Discovery of Sleep Types based on Stage Composition of Sleep
(Khasawneh, Alvarez, Ruiz, Misra, and Moonis.
"Discovery of sleep composition types using expectation-maximization",
Proc. IEEE CBMS 2010, Oct. 2010.)
Summary
We have available detailed physiological time series recordings
and corresponding sequences of sleep stages determined by human
experts, for sleep studies performed on several hundreds of patients
in the Sleep Clinic at Day Kimball Hospital in Putnam, CT. All data
has been completely anonymized prior to analysis.
Using unsupervised clustering, we establish that these sleep recordings
can be grouped naturally into a small number of subgroups based on
intrinsic properties of the staged sleep signals. Health-related
variables such as age, weight, and smoking habit, differ significantly
among these "sleep types", suggesting that the clusters found
represent medically meaningful entities that may be useful in
future sleep research.
Data Preprocessing
Starting from polysomnographic (PSG) recordings that include
electroencephalogram (EEG), electrocardiogram (ECG), electrooculogram (EOG),
and electromyogram (EMG) time series data, technicians at the sleep clinic
determine a sequence of sleep stage labels known as a hypnogram, an example
of which is shown below.
A feature vector is then extracted from each staged sleep recording,
consisting of the values of the following seven summary variables:
- total sleep time
- sleep efficiency, that is, the fraction of time in bed spent asleep
- fraction of sleep period time in sleep stage 1
- fraction of sleep period time in sleep stage 2
- fraction of sleep period time in slow wave sleep (SWS)
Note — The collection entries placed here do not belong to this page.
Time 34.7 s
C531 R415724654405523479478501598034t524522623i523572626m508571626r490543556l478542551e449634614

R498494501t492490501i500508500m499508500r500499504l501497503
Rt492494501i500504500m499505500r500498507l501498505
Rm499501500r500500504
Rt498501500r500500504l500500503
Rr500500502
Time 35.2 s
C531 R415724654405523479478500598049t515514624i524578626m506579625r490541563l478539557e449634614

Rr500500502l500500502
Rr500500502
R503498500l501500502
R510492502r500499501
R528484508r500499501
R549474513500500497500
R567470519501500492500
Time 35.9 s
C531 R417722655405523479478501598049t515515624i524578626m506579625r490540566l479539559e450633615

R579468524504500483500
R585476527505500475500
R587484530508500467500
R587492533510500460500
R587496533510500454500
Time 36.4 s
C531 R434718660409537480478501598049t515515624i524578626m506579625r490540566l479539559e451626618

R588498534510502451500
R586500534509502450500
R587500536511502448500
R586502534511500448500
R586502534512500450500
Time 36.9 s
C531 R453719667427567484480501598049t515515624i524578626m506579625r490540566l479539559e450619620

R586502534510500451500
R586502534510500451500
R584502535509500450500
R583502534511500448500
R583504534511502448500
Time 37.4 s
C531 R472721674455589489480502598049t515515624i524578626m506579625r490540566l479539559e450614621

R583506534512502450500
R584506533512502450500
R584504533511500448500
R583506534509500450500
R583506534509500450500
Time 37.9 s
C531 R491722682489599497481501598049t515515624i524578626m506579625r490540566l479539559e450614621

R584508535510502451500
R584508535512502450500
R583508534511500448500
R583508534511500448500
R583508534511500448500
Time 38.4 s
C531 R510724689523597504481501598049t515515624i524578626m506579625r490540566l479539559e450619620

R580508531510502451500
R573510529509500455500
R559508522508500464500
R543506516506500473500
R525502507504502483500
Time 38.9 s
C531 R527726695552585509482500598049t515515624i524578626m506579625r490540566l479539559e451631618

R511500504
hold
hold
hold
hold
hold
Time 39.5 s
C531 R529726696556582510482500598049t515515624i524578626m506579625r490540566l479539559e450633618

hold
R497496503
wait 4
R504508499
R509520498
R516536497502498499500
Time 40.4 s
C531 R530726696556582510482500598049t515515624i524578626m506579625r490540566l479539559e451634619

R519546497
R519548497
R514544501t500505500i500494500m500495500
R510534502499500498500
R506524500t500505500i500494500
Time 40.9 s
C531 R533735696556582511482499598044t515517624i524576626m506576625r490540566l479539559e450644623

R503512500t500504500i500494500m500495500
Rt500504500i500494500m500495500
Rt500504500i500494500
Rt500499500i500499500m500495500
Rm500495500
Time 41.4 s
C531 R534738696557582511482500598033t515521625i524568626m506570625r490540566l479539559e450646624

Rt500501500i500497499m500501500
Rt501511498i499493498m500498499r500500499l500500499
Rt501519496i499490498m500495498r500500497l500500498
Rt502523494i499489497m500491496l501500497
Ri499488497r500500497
- fraction of sleep period time in Rapid Eye Movement (REM) sleep
- fraction of sleep period time in Rapid Eye Movement (REM) sleep
- fraction of sleep period time spent awake
Some of the terms involved in defining the summary variables are illustrated
below.
Clustering
The seven-dimensional feature vectors described above were analyzed using
unsupervised clustering.
Expectation-maximization (EM) clustering for maximum likelihood estimation
of a mixture of Gaussians was compared with k-means and hierarchical
agglomerative clustering. The number of clusters, k, was specified in
advance, as one of the values k=3,4,5. Clustering results were qualitatively
similar for the three clustering algorithms, with maximal cluster separation
for EM, and hence EM was selected as the clustering algorithm for the results
discussed in our paper (Khasawneh, Alvarez, Ruiz, Misra, and Moonis, 2010).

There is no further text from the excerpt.